- Tentoonstelling: De Sacharovprijs, het Europees Parlement en de mensenrechten in de wereld
- Het Europees Parlement en de verdediging van de mensenrechten in de wereld
Het Europees Parlement zette zich al vroeg in voor de bescherming van de mensenrechten en de fundamentele vrijheden. Het was vastbesloten om de democratische roeping van het Europese project kracht bij te zetten. Maar pas met de goedkeuring van de Slotakte van Helsinki in 1975 voerden de leden van het Parlement hun inspanningen op het gebied van de mensenrechten op.
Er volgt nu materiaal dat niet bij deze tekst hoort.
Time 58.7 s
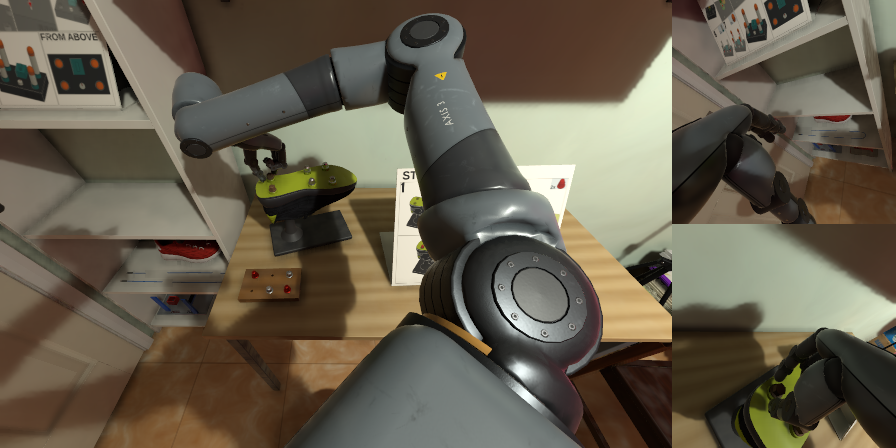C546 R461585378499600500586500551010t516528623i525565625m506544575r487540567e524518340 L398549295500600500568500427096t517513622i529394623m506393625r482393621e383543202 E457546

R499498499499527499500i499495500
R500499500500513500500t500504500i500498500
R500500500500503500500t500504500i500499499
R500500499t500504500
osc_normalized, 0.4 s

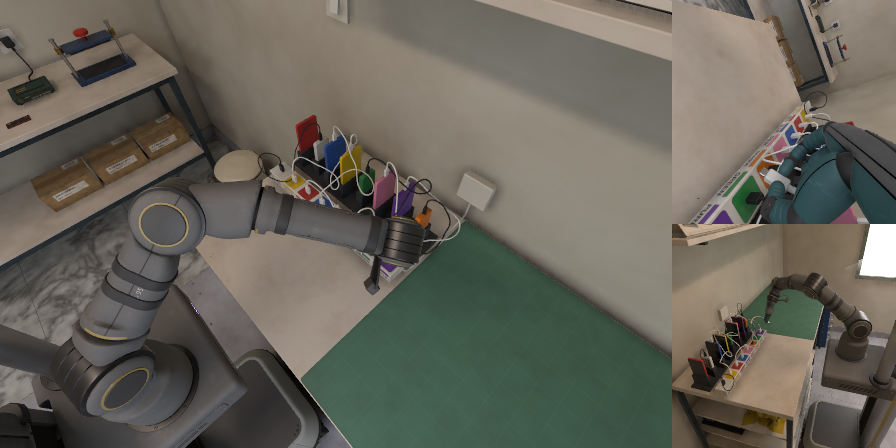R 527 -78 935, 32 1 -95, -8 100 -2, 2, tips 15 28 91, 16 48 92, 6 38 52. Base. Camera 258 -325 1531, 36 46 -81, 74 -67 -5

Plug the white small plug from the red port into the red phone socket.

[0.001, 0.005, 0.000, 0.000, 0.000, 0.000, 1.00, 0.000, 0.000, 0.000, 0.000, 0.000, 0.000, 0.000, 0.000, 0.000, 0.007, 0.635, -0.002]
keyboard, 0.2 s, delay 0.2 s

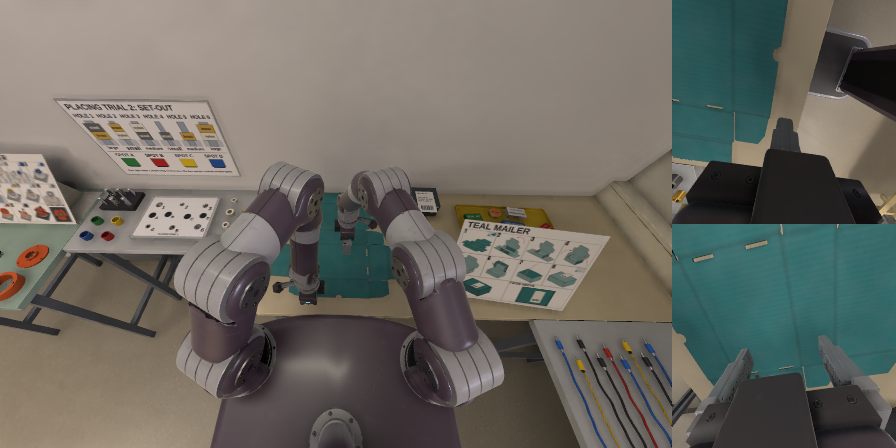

Datzelfde jaar was het Parlement erg verheugd over het feit dat de Nobelprijs voor de Vrede werd toegekend aan dissident en natuurkundige Andrej Sacharov, die in 1970 betrokken was bij de oprichting van het Mensenrechtencomité in de Sovjet-Unie.
Het Parlement liet herhaaldelijk zijn afkeuring blijken over de beslissing van de Sovjetautoriteiten om Sacharov te verbannen en hun weigering hem een visum af te geven waarmee hij naar Oslo zou kunnen reizen om de prijs persoonlijk in ontvangst te nemen. De Parlementsleden pleitten voor Sacharovs vrijlating en de toelating voor hem en zijn vrouw om de Sovjet-Unie te verlaten. Het Parlement besprak zelfs of er voor Sacharov een zetel moest worden vrijgelaten in de parlementaire kamer.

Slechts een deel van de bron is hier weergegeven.